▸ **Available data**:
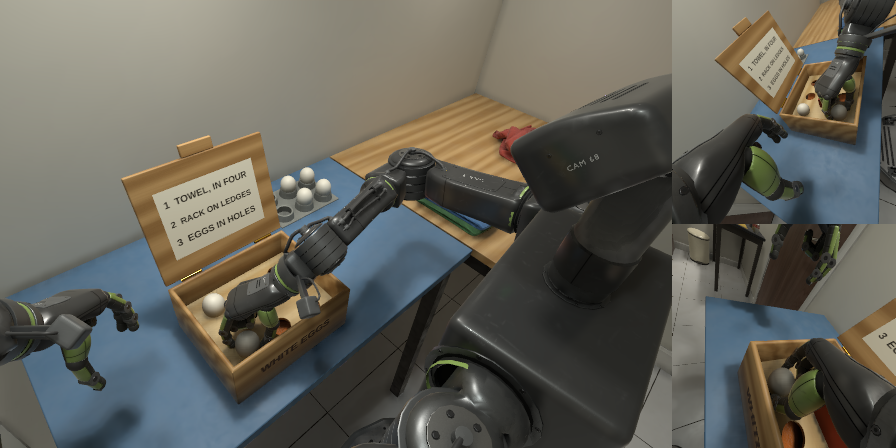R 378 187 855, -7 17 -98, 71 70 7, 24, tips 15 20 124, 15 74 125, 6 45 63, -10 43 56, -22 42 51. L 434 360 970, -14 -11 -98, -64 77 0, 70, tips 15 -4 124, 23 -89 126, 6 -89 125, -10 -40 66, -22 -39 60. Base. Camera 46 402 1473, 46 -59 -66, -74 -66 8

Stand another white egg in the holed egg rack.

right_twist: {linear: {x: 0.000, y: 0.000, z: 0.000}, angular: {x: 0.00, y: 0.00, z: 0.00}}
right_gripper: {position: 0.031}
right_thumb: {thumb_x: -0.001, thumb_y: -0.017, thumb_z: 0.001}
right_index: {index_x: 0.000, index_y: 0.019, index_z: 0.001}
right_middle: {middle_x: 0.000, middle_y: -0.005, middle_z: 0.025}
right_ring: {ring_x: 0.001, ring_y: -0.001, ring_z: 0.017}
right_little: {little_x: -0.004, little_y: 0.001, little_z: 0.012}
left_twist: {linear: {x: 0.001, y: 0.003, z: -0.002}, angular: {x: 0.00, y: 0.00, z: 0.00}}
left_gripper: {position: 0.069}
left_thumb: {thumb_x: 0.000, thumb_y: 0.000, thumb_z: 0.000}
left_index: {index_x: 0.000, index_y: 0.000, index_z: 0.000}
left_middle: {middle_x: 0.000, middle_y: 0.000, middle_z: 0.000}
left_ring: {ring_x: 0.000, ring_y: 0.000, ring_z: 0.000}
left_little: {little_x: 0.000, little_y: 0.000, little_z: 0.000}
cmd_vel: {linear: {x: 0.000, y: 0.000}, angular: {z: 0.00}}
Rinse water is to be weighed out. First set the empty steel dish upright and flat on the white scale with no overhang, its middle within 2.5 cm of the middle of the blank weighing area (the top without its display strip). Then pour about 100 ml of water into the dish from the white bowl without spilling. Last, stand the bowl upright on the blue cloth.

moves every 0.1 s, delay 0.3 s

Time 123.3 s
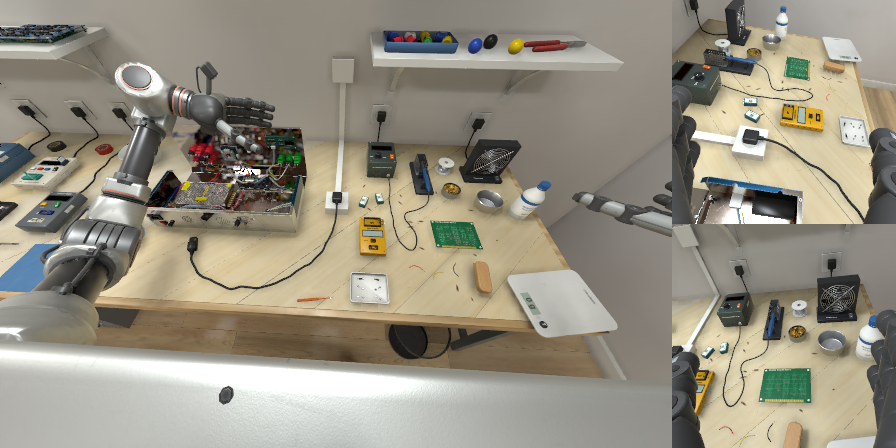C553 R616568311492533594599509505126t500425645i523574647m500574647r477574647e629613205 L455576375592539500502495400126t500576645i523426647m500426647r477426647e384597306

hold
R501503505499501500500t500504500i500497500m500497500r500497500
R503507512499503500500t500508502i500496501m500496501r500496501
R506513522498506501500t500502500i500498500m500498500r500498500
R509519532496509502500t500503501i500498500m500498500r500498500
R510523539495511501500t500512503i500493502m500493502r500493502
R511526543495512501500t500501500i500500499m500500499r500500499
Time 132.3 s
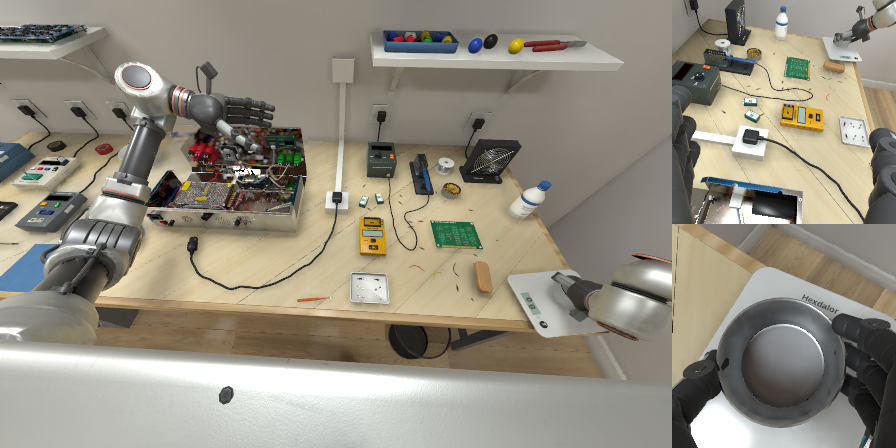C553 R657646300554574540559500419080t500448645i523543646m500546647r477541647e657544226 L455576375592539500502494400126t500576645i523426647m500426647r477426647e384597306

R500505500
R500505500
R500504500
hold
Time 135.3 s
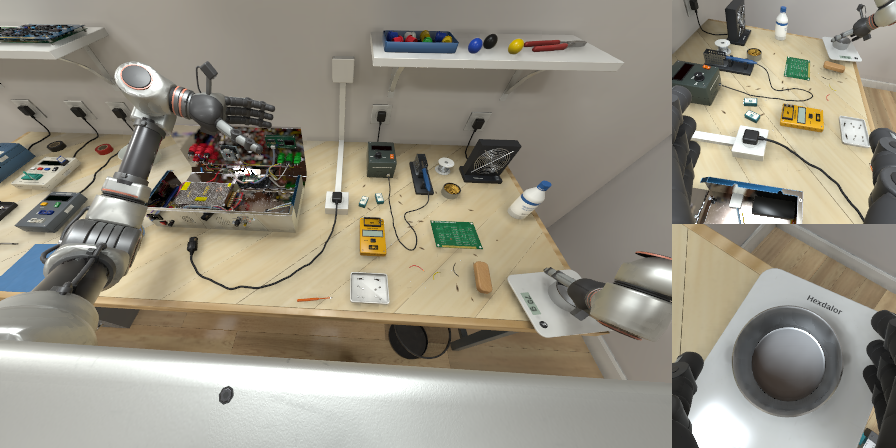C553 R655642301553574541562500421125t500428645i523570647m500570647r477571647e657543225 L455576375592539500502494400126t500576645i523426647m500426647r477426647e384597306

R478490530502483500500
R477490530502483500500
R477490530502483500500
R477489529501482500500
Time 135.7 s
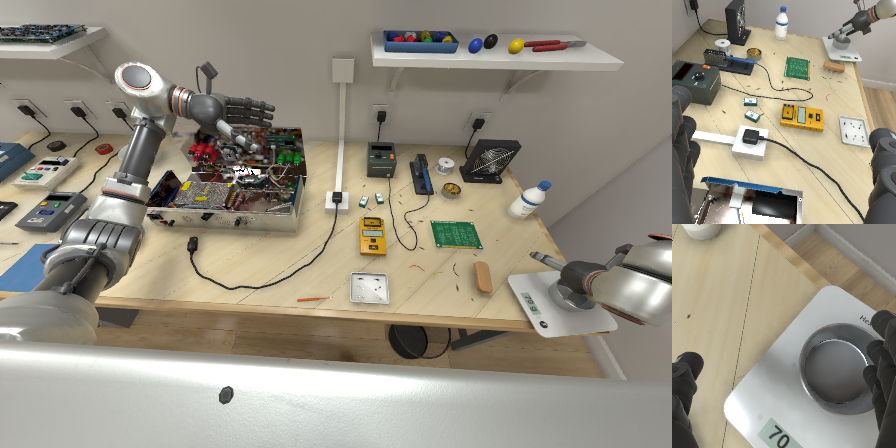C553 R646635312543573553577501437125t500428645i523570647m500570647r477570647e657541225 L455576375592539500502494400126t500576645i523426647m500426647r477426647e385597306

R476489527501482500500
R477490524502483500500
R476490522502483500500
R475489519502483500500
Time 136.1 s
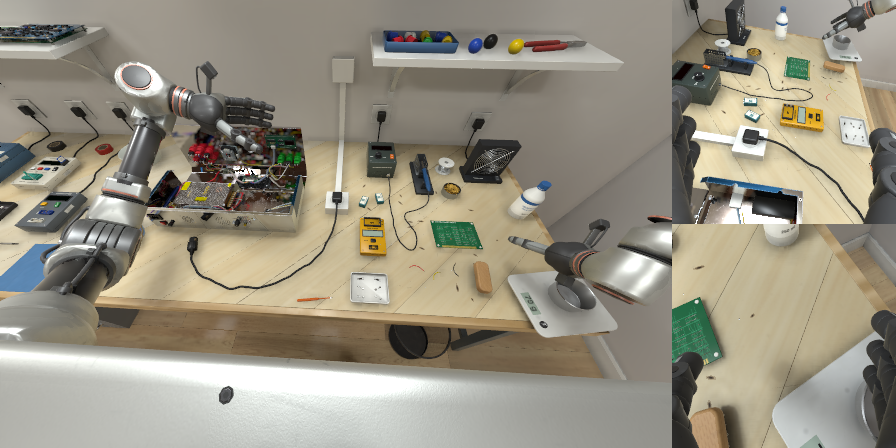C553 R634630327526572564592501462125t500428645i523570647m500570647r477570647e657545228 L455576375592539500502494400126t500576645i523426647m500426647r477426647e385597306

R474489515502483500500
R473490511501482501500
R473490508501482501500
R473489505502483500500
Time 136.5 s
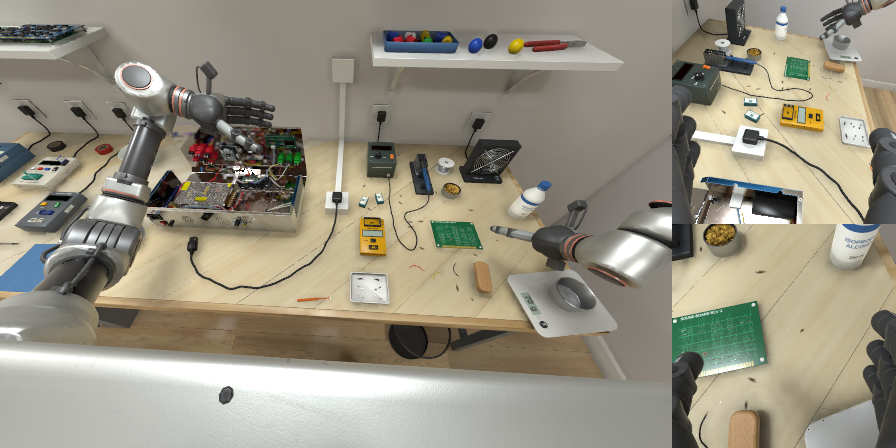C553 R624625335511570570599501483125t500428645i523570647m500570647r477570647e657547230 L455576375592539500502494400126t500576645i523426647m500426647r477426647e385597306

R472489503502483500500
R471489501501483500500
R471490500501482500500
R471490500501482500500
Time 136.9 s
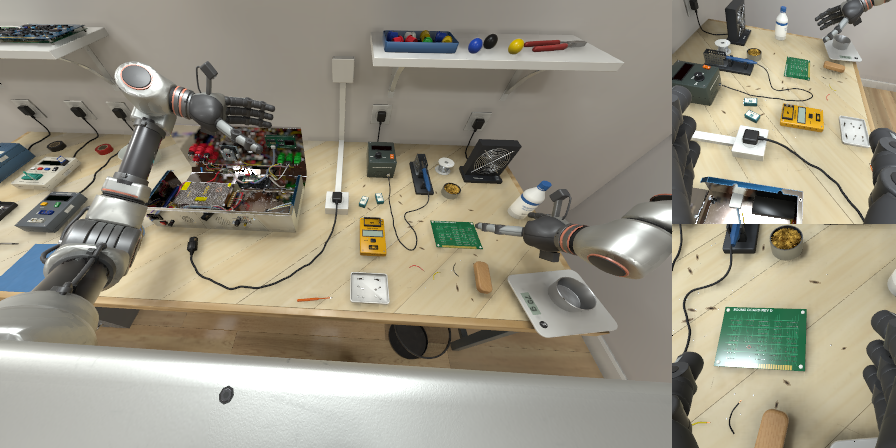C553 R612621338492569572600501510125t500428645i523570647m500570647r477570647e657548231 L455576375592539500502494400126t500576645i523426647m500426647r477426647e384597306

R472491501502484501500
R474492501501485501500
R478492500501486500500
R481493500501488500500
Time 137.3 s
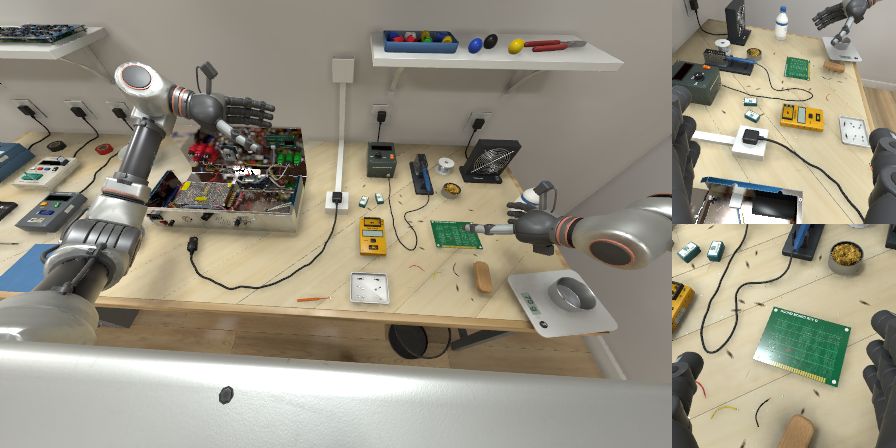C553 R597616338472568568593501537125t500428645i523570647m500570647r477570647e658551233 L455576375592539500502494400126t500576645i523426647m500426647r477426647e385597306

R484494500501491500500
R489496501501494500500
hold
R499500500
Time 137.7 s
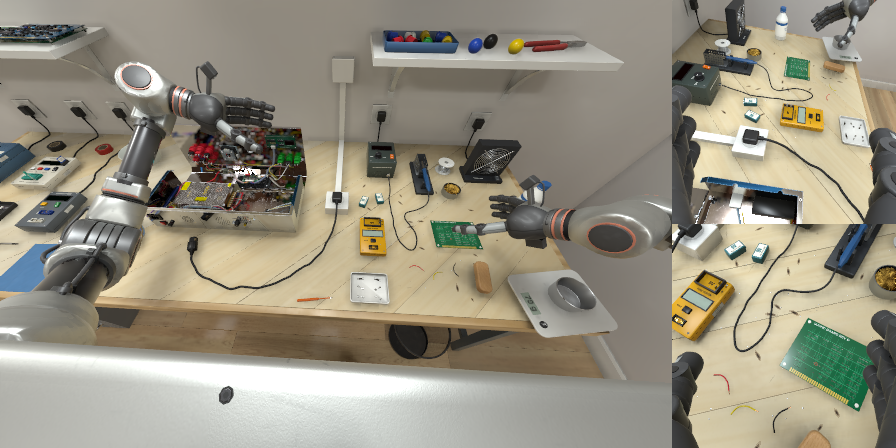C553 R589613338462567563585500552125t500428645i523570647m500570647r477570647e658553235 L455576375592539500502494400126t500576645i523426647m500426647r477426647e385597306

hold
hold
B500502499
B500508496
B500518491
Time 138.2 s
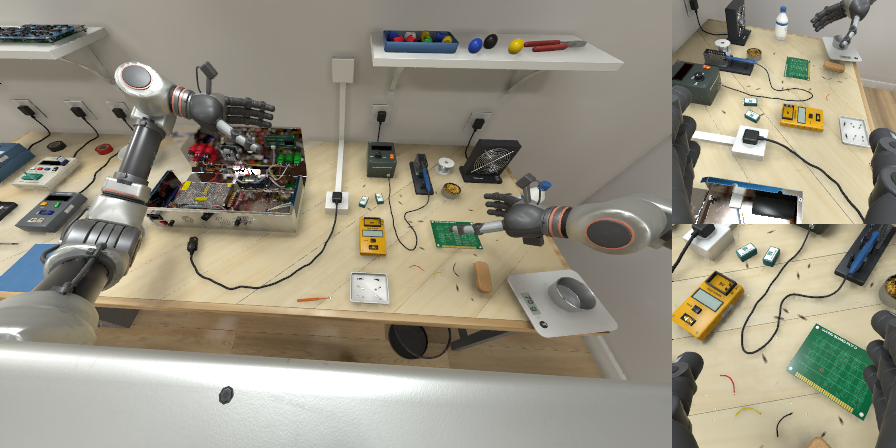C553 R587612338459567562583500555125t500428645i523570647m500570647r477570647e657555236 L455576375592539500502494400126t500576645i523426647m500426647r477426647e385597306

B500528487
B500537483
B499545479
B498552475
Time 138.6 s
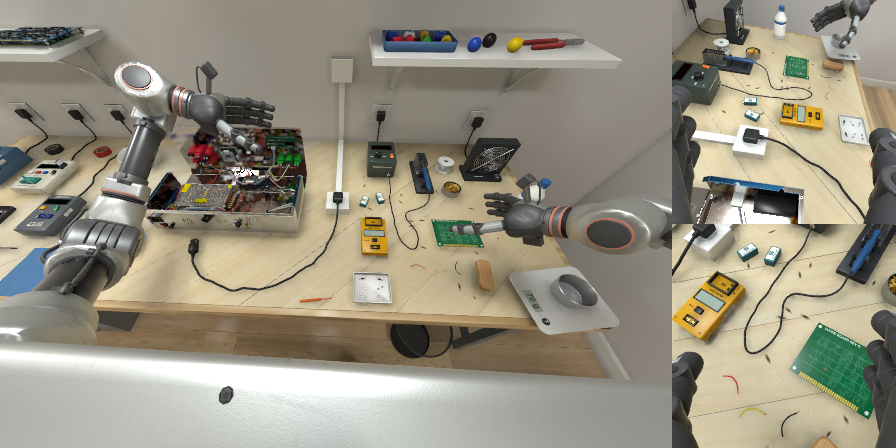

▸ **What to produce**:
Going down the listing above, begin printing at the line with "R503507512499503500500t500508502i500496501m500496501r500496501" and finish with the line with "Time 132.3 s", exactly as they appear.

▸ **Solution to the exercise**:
R503507512499503500500t500508502i500496501m500496501r500496501
R506513522498506501500t500502500i500498500m500498500r500498500
R509519532496509502500t500503501i500498500m500498500r500498500
R510523539495511501500t500512503i500493502m500493502r500493502
R511526543495512501500t500501500i500500499m500500499r500500499
Time 132.3 s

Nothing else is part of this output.